The stranger drew to a halt in the yard, surrounded by a cloud of dust that his mount had kicked up, and demanded that the lord or steward or whoever held this manor come out to greet him, for he had been sent by Eadgar himself. As soon as he said that, there was a great commotion. Word was passed around, and everyone set down their tools and whatever it was they were supposed to be doing, and flocked to see this man and hear what he had come to say. Skalpi was out with Orm and ?lfric riding Heldeby’s bounds, as they did every week, examining fences and hedges that might need repairing, drove roads and tracks that needed to be cleared of brambles and nettles, which were always encroaching and making passage difficult for travellers. I sent someone out to look for them and bring them back while I stepped forward and told him plainly that in the meantime the stranger should address himself to me, the Lady Merewyn, Skalpi’s wife and head of his household.
He looked at me down his nose, from atop his white horse. I guessed he was unmarried since he was clearly not used to being spoken to in that way by a woman or to showing her any courtesy. But everyone was clamouring for him to speak, pressing close on every side, and so, puffed up with his own self-importance, he gave in. He called himself Ascytel and said that he was a staller in King Eadgar’s service. Not ?theling but king. That was the first time I’d ever heard him called by that title, his real title, and it sounded strange, although it probably shouldn’t have, given that many people say that it was his right by birth. Ascytel said that he had travelled across field and fell, brook and marsh and moor, that he had come from beyond the old wall in the far north, where a host was gathering. Gathering, he said, for another campaign. Another attempt to take back the kingdom from the invaders who sullied the earth with our blood. Many had died at Eoferwic, but many more still lived, he said, and they were determined that one defeat should not be the end of their ambitions. King Eadgar was sending word throughout the land, sending men like him, like Ascytel, into each shire, each wapentake, each manor, to rally support among the English. Sending the message that we were not defeated, that the rebels’ fire was undimmed, and that despite all the hardships they had suffered, the struggle still went on.
We could yet wrest the crown from the usurper’s brow, he said. We could yet strike him down and drive the Normans from these shores. To do that, though, Eadgar needed our help. He needed the help of every able-bodied man in England. Every man who already possessed a shield or helmet, his own shirt of leather or of mail, and even those who were lacking. If he knew how to wield an axe or sword or seax, if he knew how to thrust and trap and cut, if he had fought before, then so much the better, but if he did not and had not, it didn’t matter. As long as he had hands with which to hold spear or spade or hoe, and feet with which he was willing to march for victory and in the name of the kingdom, in the name of the English people, that proud and ancient race, that was what counted.

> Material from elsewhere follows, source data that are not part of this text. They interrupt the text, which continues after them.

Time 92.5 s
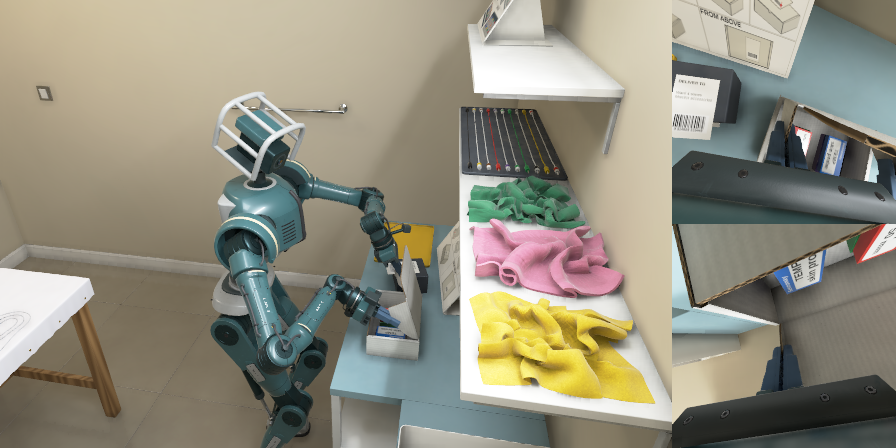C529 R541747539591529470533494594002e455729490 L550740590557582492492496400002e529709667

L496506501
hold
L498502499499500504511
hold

Even then I remember thinking it was madness. A man from every carucate of land – that was what was required by kings in times of war, according to both the law and ancient custom. Heldeby was ten carucates in size, and we could manage without that many men if they went away to fight. Not easily, because the others would have to take on their work, but it could be done. If we willingly gave up every able-bodied man, though, or half or even one third of them, what were we to do if they still had not returned by harvest-time? How did Ascytel expect us to keep up the manor? To feed ourselves? Surely he didn’t expect us to starve for the rebellion’s sake?
But when I asked him he only shrugged. ‘This is what I’ve been told to tell you,’ he said, and that was all he would say to me, insisting that the rest he must discuss with my husband and my husband alone.
Skalpi returned soon after that, and they went to his chamber, where they had long discussions which I was not invited to attend. These were matters of war, Skalpi said, and should be talked over between men. And they did talk. For over an hour they talked, before finally they emerged and Ascytel mounted his stallion and rode off to the next manor and the one beyond that and the one beyond that, with the same message for all of them.
‘What did you say to him?’ I asked Skalpi when our visitor was no more than a white dot disappearing over the brow of the hill.
‘I said what I had to,’ he said, tight-lipped. He clearly didn’t want to speak any further, but he was mistaken if he thought I was going to leave it at that.
There was a stiffness to his bearing that I didn’t like as he went back inside the hall.
‘And what was that?’ I asked.
‘I promised ten men, because that’s what I owe. The strongest and the fittest because they’re the ones most likely to make it back.’
‘No more than ten?’
‘That’s what I promised,’ he said and then hesitated, but when I pressed him he went on: ‘I’m not going to force any man to go who doesn’t want to, but at the same time I won’t deny anyone who’s able and willing the chance to take up arms and join us. Ascytel was right about that much. We need every spear we can muster, if we’re to have any chance of defeating the foreigners.’
I remember the feeling in my stomach at that moment. ‘“We”?’ I echoed, my voice small.
He placed his hands upon my shoulders and looked straight at me. ‘If we lose this war, we will lose everything else as well. I can’t stand aside while others risk their lives on my behalf. I might be old but I can still ride and I can still lead men. I know what it means to fight in the shield wall. So you must see that if Eadgar is marching, then I must march too.’